Дорогой плотин (СИ) - Ваон Андрей. Страница 6
— Давай, Ванёк! — позвал следующим внука. У того забилось сердце, но он, преодолевая, подошёл на стартовый приступок.
— Не бойся, чуть плугом ставь, да поверни в середине, — напутствовал отец. — Давай, пошёл!
И Ванька пошёл. Он распрямил и запараллелил лыжи, отчего понесся со свистом, лишь уши шапки заболтались на ветру. Подпрыгнув на кочке, раскорякой он разметал руки ноги, палки вскинулись выше головы… Приземлился с хрустом и шмяком. Отец стремительно слетел вниз. Скинув лыжи, бросился к сыну. Подъехал и дед. Ванька обалдевшими глазами глядел на мужиков. Вдруг начал смеяться.

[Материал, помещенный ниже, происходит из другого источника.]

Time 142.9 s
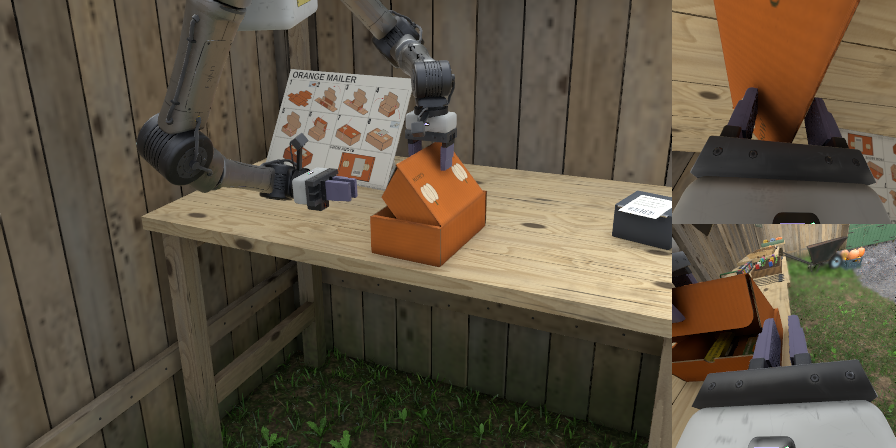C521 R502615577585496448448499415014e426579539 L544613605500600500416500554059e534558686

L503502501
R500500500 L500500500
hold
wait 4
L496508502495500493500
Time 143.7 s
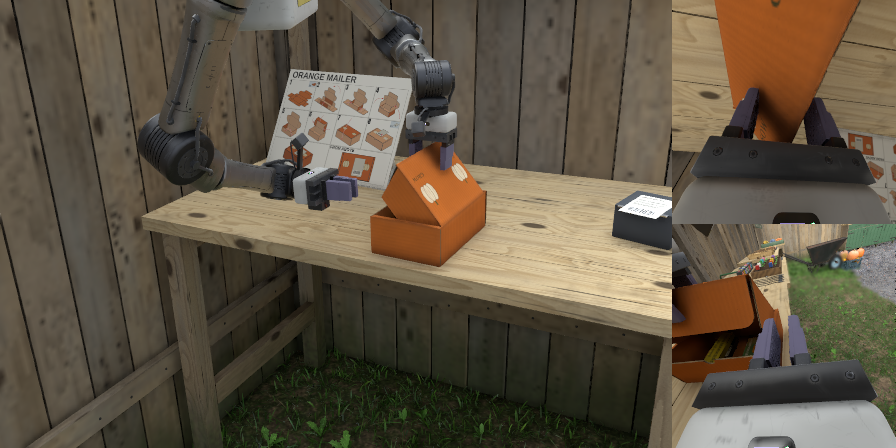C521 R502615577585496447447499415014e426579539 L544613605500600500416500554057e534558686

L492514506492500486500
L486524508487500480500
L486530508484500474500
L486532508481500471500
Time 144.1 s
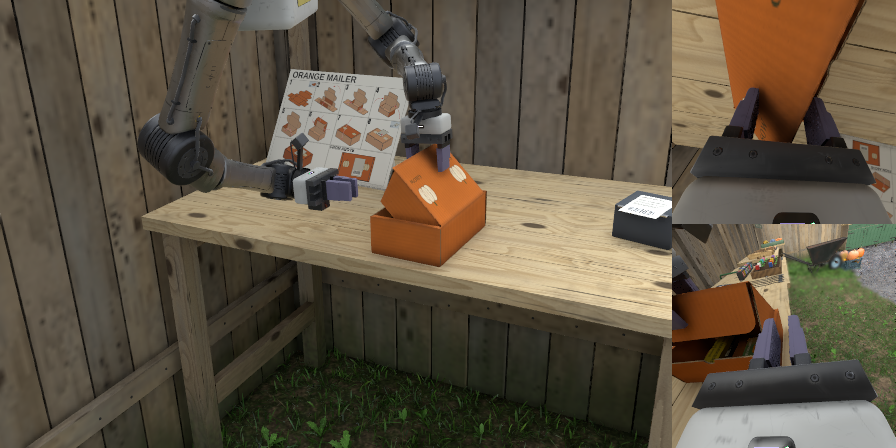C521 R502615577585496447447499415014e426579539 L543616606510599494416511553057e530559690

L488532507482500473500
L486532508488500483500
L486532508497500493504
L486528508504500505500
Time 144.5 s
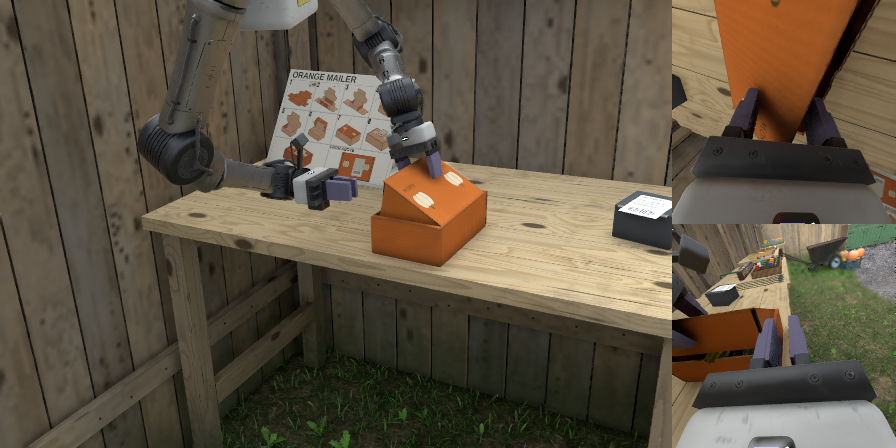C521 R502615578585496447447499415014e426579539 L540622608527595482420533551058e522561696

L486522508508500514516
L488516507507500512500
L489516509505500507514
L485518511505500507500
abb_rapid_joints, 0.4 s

— Как я летанул-то, а? И совсем даже не испугался.
Глядя на него, начали смеяться и отец с дедом. Потом уж проверили, ничего не сломал ли? Ванька был цел, невредим и даже не повредил снаряжение.
— Вот только бабкиным пирогам каюк пришёл, — достал смятый кулёк дед Андрей из Ванькиного рюкзачка.
— Но так-то, Ваньк, ты не очень хорошо прошёл спуск, прямо скажем даже — плохо прошёл.
— Ладно, научится ещё. Зато крепкий он. Вона, как летанул и ничего, посмеялся только.
На самом деле, Ванька трухнул сразу, как только поехал. Не сумев сделать лыжами ничего из требуемого отцом, он летел, уже плохо соображая от страха, подобравшись всем телом. Но организм, тренированный на горках с друзьями, держался и лишь крепкий бугор выбил его из седла. Но с приземлением повезло, поэтому сейчас и посмеивались все дружно.
Наверх карабкались с лыжами в руках, переступая валенками по неровным, осыпающимся ступеням крутого оврага. Выбрались наверх, перевели дух. Зябликово темнело чуть поодаль; уже застелились вьюнки дымков, прижимаемые ветром. Деревня встречала новый день и год, озябливо стряхивая ночной снежок с крыш.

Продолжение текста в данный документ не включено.